Infection rates in sentinel populations that have been followed over time have not shown significant increases. These populations include first-time blood donors (33 months of observation), applicants for military service (30 months of observation), and admissions to sentinel hospitals (15 months of observation). These findings are consistent with some continued HIV transmission (which is also seen in seroconversions in repeatedly tested active-duty military personnel and in repeat blood donors) but argue against an explosive spread of HIV in the population. C. Status of HIV and AIDS-Associated Surveys

Implementation of the Comprehensive Family of HIV Surveys To conduct sentinel surveillance for HIV in 30 metropolitan areas, funding was awarded to health departments of 23 states, the District of Columbia, and Puerto Rico on January 29, 1988, with additional funds awarded May 1, 1988. More than 420 different surveys will be conducted in sexually transmitted diseases clinics, drug abuse treatment centers, tuberculosis clinics, women's health clinics, sentinel hospitals, and newborn infant screening programs (in which a sample of specimens routinely collected from newborns are anonymously tested to indicate the prevalence of HIV infection in childbearing women).

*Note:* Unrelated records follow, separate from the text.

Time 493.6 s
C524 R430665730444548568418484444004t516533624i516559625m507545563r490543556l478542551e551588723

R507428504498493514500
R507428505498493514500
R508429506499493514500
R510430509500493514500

A program to evaluate HIV seroprevalence in college students has begun. By the end of 1988, a total of 20 colleges will participate, and approximately 20,000 serum samples will have been tested.

National Household Seroprevalence Survey (NHSS) A contract for the NHSS was awarded to the Research Triangle Institute. The NHSS will be conducted in two phases. Phase I will be a pilot phase to determine the feasibility of conducting household interviews to obtain demographic information, HIV risk factors, and a blood test for HIV. If Phase I shows that the NHSS is feasible and if funds are available, Phase II, a probability sample of households from throughout the United States, would begin late in 1989 and would include approximately 50,000 respondents.

National Health Interview Survey: AIDS Attitudes and Knowledge Survey

An AIDS questionnaire was developed for the National Health Interview Survey to provide estimates of public knowledge and attitudes about AIDS and changes in knowledge and attitudes over time. The first phase of the survey was conducted from August 1987 through January 1988 and showed continuous increases in knowledge of how HIV is transmitted. A second phase that began in early May 1988 contains additional questions to assist in the evaluation of the "Understanding AIDS" mailing (4). Reported by: AIDS Program, Center for Infectious Diseases; National Center for Health Statistics, CDC.


  1. CDC. Human immunodeficiency virus infection in the United States: a review of current knowledge. MMWR 1987;36(suppl S-6).

  2. CDC. Quarterly report to the Domestic Policy Council on the prevalence and rate of spread of HIV and AIDS in the United States. MMWR 1988;37:223-6.

  3. Morgan WM, Curran JW. Acquired immunodeficiency syndrome: current and future trends. Public Health Rep 1986;101:459-65.

  4. CDC. Understanding AIDS: an information brochure being mailed to all US households. MMWR 1988;37:261-9.